Bonta’s confirmation came after Asian American leaders called on Governor Gavin Newsom to pick someone who would prioritize fighting anti-Asian racism, the Los Angeles Times reported on Monday.

The new attorney general told me during an interview on May 19 that he is creating a new “officer-involved shooting division,” which will investigate police shootings of unarmed Californians. He noted that his own mother, in the past, has been the victim of an assault that was apparently racially-motivated.
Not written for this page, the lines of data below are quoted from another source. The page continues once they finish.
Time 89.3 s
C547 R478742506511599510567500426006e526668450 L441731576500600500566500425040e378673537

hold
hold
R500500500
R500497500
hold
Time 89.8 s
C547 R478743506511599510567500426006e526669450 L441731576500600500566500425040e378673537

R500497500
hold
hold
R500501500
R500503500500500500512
And he repeatedly addressed people of Asian and Pacific Islander descent in particular.

“I see you, I value you, I am you, and I’m going to take care of you,” Bonta said.
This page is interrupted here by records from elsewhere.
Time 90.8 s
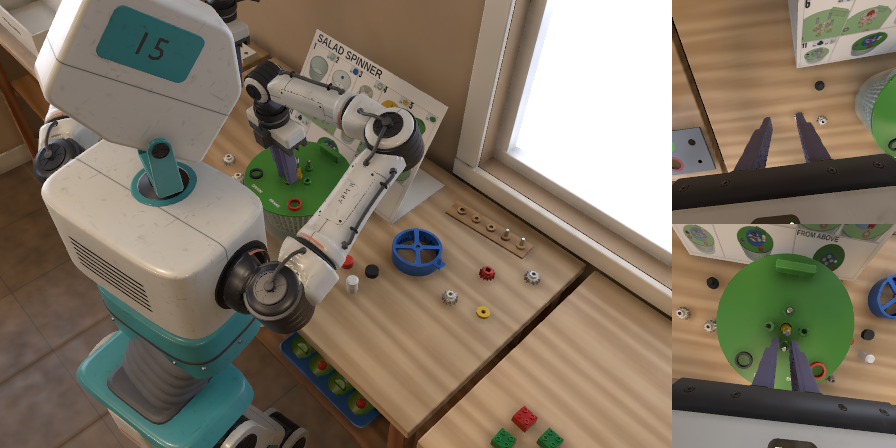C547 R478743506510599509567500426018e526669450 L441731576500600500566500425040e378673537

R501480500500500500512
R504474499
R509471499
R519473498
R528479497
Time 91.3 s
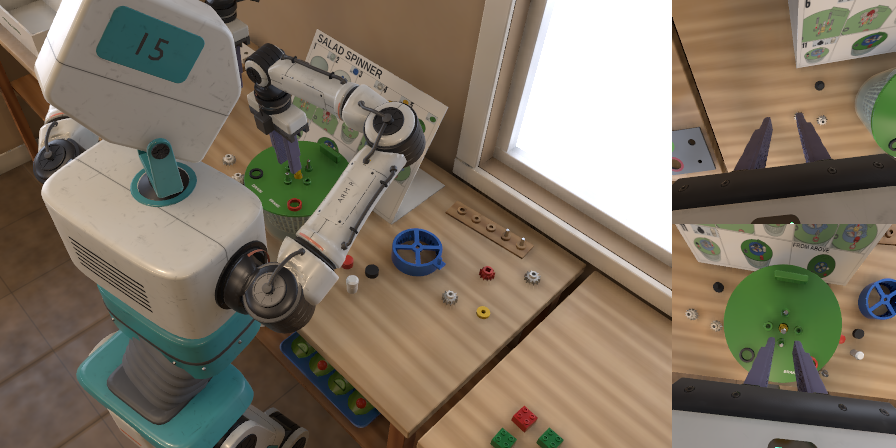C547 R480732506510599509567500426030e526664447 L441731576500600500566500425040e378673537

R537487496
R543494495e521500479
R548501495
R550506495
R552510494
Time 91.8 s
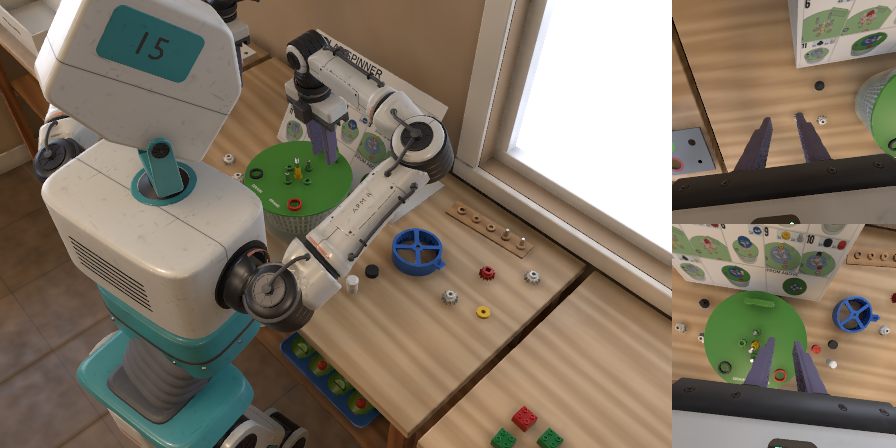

I spoke with Bonta about his new job, and how he expects to bring a new approach to the role.

The following answers have been edited for length and clarity.

Reuters: What does it mean for someone like you to take such an important position, and at such a critical time?
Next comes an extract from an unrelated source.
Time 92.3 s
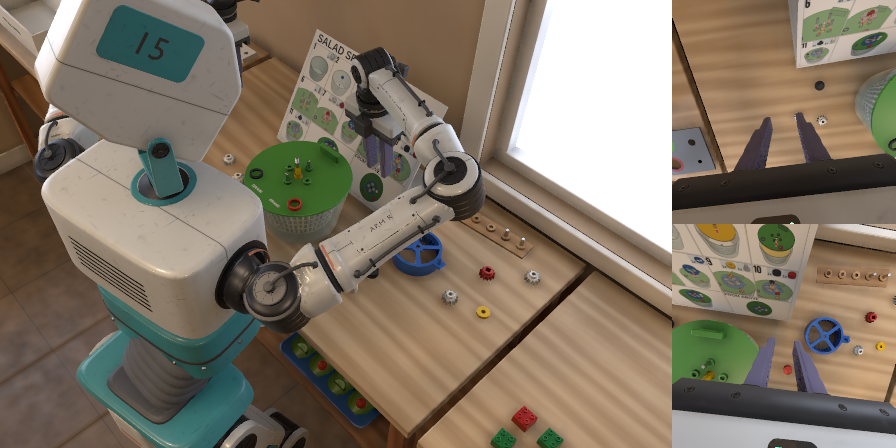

BONTA: Representation matters, and representation in all leadership matters. Some communities have historically been prevented from certain opportunities, and they don't believe they're a part unless they see someone who looks like them.

Quite a few people have reached out -- especially as anti-Asian and Pacific Islander violence is on the rise and we're seeing these horrific racially-motivated attacks -- and they've said seeing me in this role is inspiring, and gives them hope that their community matters. That shows that maybe there was a ceiling, a barrier, that was once present, but is no longer there.

They’ve also in the same breath shared their pain, their fear and their anxiety. Feeling like they can't walk outside, or go shopping, or run an errand without the fear of an assault -- being shoved down, or spit on, or even murdered.

Having someone with deep roots, and proudly, in the community, who is a Filipino, an immigrant, and an Asian-American, I think gives faith that they'll be looked after. And that's a part of my goal -- to make their fight my fight.

Reuters: How have you been affected by these attacks against people of Asian and Pacific Islander descent?

Bonta: It's personal, and it hurts. It makes me worried. And I know my peers are also worried about their lolas and lolos and nanays and tatays -- their parents and grandparents.

It reminds me of a time my own mother was attacked -- shoved to the ground and left in a heap -- many years ago. I hadn't thought about that in a long time, until I saw images and videos of attacks on people who are Asian or Pacific Islander in California and New York. I looked at one video in New York and thought "that could've been my mom."

It makes me angry and hurt, but it also fuels me to act.

REUTERS: You recently announced a "racial justice bureau." What makes this effort different from similar commissions and other initiatives we've seen in many cities over time, almost all of which ended up the focus of activisits' complaints, or a push to go further with reform?

BONTA: It's designed to create action and initiatives that change peoples lives. It's not a study or a commission that'll put together a report that'll share information, which, as you mention, won't be surprising. It's a commitment to putting people and real resources to work to combat hate. It'll take on anti-AAPI violence, because that's a state of emergency. It'll investigate white supremacist groups and other hate organizations.

It'll also address hate-crimes. We've learned over 50% of hate crimes aren't identified and investigated as such, and so it's important to use existing laws to identify and investigate cases as potential hate crimes. That doesn't mean all the elements will be found, but things need to be done differently, especially when we're seeing so many clear patterns.

REUTERS: Progressive prosecutors everywhere have faced serious resistance, although some prominent ones, like Philadelphia's Larry Krasner, were recently re-elected. Any thoughts on how you'll deal with pushback to your agenda?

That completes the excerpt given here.